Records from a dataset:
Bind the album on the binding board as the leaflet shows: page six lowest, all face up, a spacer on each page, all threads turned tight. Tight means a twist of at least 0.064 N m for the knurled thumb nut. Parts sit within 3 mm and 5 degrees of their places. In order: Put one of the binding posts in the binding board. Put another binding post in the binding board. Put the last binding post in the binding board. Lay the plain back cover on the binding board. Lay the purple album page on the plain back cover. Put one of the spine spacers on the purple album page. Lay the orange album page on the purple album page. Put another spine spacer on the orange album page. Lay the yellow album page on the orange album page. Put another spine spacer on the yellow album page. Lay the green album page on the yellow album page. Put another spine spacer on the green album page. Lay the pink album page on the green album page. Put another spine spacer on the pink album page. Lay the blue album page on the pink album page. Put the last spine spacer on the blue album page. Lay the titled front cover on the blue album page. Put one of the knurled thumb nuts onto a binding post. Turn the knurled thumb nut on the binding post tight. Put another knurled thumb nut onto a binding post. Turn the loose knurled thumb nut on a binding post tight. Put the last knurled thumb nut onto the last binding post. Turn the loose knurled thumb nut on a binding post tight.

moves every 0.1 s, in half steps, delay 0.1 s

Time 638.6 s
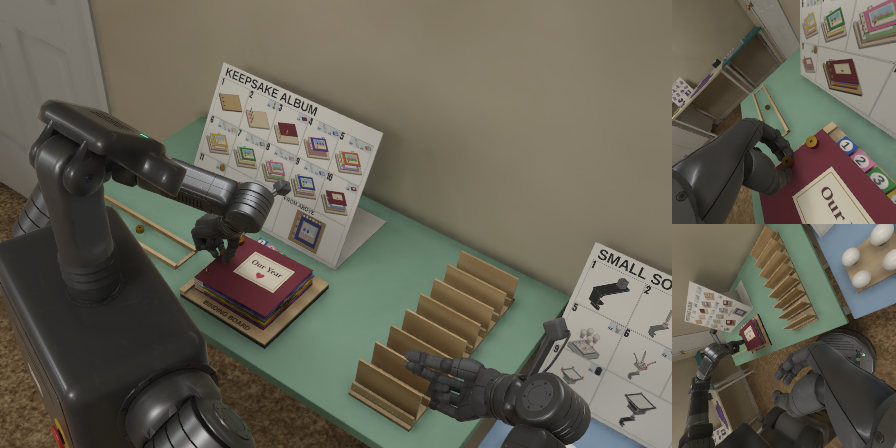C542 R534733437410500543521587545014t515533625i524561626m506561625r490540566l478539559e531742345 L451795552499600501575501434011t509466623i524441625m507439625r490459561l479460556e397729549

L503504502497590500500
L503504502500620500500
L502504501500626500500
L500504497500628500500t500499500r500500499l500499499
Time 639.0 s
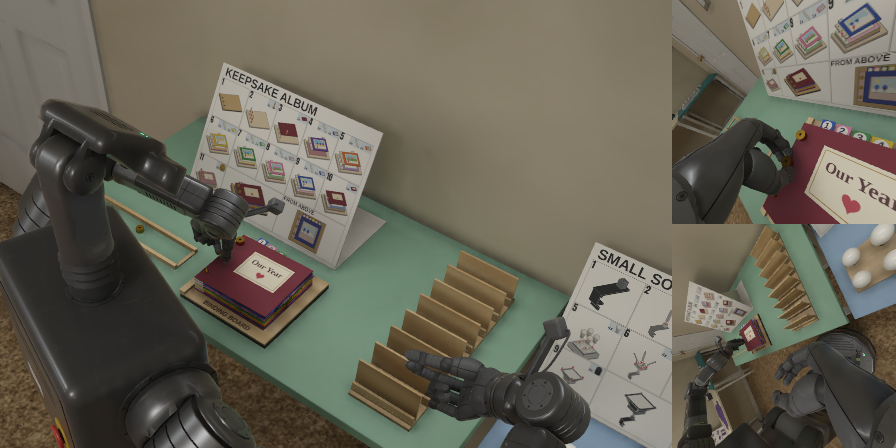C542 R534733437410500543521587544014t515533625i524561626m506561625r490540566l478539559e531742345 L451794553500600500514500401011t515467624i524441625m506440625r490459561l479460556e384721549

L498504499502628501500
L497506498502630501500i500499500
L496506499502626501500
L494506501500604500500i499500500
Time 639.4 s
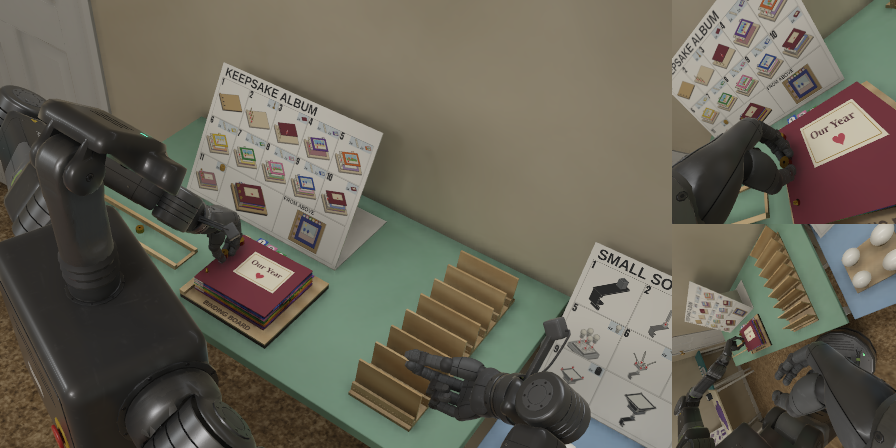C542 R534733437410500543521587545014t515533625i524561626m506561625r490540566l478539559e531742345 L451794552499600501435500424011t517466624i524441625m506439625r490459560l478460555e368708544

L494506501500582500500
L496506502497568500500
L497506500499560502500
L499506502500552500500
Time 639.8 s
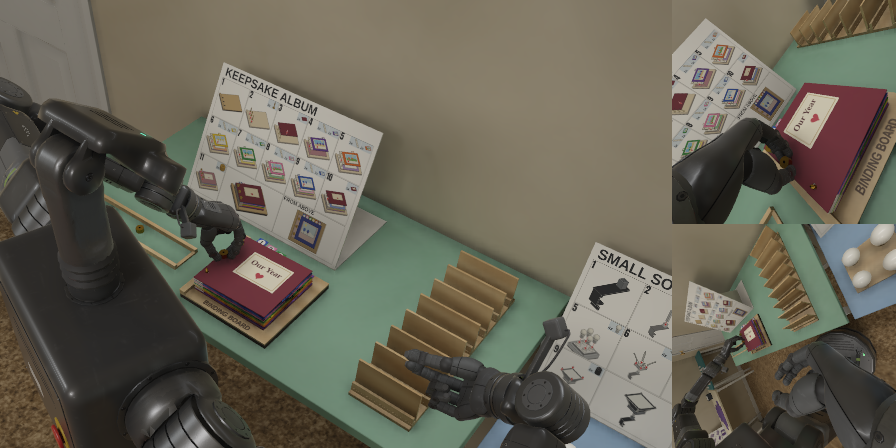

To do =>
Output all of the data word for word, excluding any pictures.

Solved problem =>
Bind the album on the binding board as the leaflet shows: page six lowest, all face up, a spacer on each page, all threads turned tight. Tight means a twist of at least 0.064 N m for the knurled thumb nut. Parts sit within 3 mm and 5 degrees of their places. In order: Put one of the binding posts in the binding board. Put another binding post in the binding board. Put the last binding post in the binding board. Lay the plain back cover on the binding board. Lay the purple album page on the plain back cover. Put one of the spine spacers on the purple album page. Lay the orange album page on the purple album page. Put another spine spacer on the orange album page. Lay the yellow album page on the orange album page. Put another spine spacer on the yellow album page. Lay the green album page on the yellow album page. Put another spine spacer on the green album page. Lay the pink album page on the green album page. Put another spine spacer on the pink album page. Lay the blue album page on the pink album page. Put the last spine spacer on the blue album page. Lay the titled front cover on the blue album page. Put one of the knurled thumb nuts onto a binding post. Turn the knurled thumb nut on the binding post tight. Put another knurled thumb nut onto a binding post. Turn the loose knurled thumb nut on a binding post tight. Put the last knurled thumb nut onto the last binding post. Turn the loose knurled thumb nut on a binding post tight.

moves every 0.1 s, in half steps, delay 0.1 s

Time 638.6 s
C542 R534733437410500543521587545014t515533625i524561626m506561625r490540566l478539559e531742345 L451795552499600501575501434011t509466623i524441625m507439625r490459561l479460556e397729549

L503504502497590500500
L503504502500620500500
L502504501500626500500
L500504497500628500500t500499500r500500499l500499499
Time 639.0 s
C542 R534733437410500543521587544014t515533625i524561626m506561625r490540566l478539559e531742345 L451794553500600500514500401011t515467624i524441625m506440625r490459561l479460556e384721549

L498504499502628501500
L497506498502630501500i500499500
L496506499502626501500
L494506501500604500500i499500500
Time 639.4 s
C542 R534733437410500543521587545014t515533625i524561626m506561625r490540566l478539559e531742345 L451794552499600501435500424011t517466624i524441625m506439625r490459560l478460555e368708544

L494506501500582500500
L496506502497568500500
L497506500499560502500
L499506502500552500500
Time 639.8 s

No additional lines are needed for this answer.